The speed the servers work at and the amount of simultaneous activities they can complete affects the overall speed of publishing a job. The servers must therefore be scaled to meet the load requirements of the environment. Much like the bank, the overall throughput effects the waiting time of any job, with a single server I will wait the longest, with multiple parallel servers the waiting time will be reduced. In most scaled environments the tendency will be to separate out publishing from other server functions (database, management interface), this dedication of a task means that the server can concentrate on the same repetitive task without being interrupted with other business and therefore improve the overall publishing throughput of this server.
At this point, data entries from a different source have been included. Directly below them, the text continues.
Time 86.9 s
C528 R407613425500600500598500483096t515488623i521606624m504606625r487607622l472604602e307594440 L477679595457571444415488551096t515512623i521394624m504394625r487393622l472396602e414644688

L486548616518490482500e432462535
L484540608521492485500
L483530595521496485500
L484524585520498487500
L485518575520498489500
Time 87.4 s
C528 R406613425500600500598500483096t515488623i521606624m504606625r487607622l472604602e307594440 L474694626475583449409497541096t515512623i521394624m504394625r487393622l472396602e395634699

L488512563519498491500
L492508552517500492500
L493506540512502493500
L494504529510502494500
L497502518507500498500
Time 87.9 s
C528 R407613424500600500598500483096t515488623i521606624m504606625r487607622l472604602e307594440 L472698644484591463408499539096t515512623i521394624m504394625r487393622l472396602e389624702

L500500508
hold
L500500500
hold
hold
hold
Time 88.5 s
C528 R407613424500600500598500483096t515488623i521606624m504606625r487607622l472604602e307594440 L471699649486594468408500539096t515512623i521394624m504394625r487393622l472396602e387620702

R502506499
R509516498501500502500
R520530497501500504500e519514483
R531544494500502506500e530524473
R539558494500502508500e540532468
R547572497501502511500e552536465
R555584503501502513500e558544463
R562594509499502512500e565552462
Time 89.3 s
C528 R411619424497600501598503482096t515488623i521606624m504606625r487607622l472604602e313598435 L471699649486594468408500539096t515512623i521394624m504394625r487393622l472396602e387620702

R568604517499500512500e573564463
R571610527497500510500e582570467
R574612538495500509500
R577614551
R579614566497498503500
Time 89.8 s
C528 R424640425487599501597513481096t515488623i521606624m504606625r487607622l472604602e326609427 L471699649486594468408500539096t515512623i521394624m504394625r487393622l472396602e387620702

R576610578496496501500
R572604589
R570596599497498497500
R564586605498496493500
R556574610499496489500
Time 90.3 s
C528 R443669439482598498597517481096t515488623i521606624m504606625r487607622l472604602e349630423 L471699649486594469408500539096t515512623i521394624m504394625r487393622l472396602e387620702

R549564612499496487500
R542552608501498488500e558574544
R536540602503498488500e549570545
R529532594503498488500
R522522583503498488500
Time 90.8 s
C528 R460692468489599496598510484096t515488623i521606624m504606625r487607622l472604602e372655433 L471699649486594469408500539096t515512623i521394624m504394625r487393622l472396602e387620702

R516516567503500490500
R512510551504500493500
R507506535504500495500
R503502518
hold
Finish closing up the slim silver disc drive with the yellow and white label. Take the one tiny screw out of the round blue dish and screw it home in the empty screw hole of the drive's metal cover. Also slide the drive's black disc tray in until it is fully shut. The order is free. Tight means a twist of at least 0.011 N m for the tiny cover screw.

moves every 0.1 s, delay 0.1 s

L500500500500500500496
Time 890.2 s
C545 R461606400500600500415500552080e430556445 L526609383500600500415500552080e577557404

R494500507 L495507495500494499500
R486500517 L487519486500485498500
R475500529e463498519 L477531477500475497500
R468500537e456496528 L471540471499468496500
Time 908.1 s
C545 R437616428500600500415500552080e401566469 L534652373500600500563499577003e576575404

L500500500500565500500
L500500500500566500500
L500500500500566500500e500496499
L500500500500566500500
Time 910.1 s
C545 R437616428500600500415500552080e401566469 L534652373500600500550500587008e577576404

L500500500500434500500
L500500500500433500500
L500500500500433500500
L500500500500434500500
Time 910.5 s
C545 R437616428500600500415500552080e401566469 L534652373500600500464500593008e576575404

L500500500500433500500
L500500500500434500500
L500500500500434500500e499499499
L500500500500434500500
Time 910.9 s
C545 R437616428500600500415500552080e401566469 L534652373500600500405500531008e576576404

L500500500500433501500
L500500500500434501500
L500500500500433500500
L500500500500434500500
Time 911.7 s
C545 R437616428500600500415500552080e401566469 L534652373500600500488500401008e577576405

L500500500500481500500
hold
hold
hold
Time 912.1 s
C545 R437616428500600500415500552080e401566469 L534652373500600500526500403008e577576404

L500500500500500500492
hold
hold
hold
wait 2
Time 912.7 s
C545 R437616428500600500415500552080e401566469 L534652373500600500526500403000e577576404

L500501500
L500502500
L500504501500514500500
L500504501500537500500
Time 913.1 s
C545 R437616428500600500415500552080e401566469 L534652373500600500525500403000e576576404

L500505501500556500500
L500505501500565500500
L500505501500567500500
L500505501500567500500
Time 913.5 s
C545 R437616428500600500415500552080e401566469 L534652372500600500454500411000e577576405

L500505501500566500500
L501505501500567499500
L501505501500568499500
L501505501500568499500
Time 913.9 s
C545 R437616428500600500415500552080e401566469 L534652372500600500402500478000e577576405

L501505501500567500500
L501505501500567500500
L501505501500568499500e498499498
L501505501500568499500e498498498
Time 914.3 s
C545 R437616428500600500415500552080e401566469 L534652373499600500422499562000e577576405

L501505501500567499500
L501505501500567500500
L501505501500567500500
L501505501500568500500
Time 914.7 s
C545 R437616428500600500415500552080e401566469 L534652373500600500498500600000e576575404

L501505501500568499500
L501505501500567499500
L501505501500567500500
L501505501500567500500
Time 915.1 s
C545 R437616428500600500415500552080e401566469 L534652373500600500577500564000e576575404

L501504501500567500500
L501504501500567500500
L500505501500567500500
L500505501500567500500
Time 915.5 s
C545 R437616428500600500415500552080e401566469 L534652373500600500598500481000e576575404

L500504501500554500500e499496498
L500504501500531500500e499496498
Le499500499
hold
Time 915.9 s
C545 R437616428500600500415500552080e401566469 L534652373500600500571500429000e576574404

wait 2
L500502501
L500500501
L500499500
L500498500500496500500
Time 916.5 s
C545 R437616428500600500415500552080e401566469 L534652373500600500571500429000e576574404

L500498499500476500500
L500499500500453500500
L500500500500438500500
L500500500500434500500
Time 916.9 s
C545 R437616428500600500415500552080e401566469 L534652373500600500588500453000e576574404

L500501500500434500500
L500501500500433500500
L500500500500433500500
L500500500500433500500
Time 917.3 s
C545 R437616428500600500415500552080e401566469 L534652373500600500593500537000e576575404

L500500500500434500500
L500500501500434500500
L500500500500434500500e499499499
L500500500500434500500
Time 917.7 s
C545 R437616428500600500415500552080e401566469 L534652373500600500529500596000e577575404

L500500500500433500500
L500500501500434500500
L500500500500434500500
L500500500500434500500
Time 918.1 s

The configuration options with SDL Tridion, allow you to manipulate how the queue is managed; it in essence all publishing jobs are equal but with Publishing Priorities and Filters some jobs are more equal than others. Priorities can be set by the end user at the time of publish or as a rule on a given Publishing Target. The priority (high, normal or low) allows the most important tasks to go first (or the least important tasks last) and works like any priority system would do.
Filtering adds an extra dimension to this and the overall way items are removed from the queue for publishing. Many banks have separate desks for different tasks. If you go to deposit some money you use a different desk to the desk where you get a loan. Filtering does the same thing, in that it allows us to specify certain servers to complete certain jobs depend upon its configuration. Filtering is possible by Publication (e.g. German Website), Publication Target (e.g. Live) or Priority (e.g. High) – or a combination of multiple filters with multiple values. So for certain areas of your business you could, for example, dedicate servers to complete just those tasks; so in times of lots of house buying, we have more servers on the loans desk and we divide our throughput unevenly across our customers.
4 actions to improve to improve publishing
I have not encountered a single organization yet who could not do with faster publishing. Even when you think it is as fast as it can be, there will still be room for improvement somewhere. In summary, I have four points you can act upon that can help you love publishing that little bit more…
- Understand what you publish! You can’t manage what you can’t measure, so start measuring! The information you need in available in the API, so a simple report will be enough to help you collect the data needed:
- What is your total job load per day?
- How many items do these jobs consist of?
- How long does it take to render the items in the job?
- Investigate to see if adjusting the configuration can ensure that important publications get the time they deserve and those publications lower down the content management food chain get less time.
- Have IT analyze the performance of your servers under stress, can the performance be improved? If so, then you will gain in throughput.
- Undertake and analysis of the templates and the data model to see where performance can be improved. Having the data from the measurements can really help zoom into what is performing badly.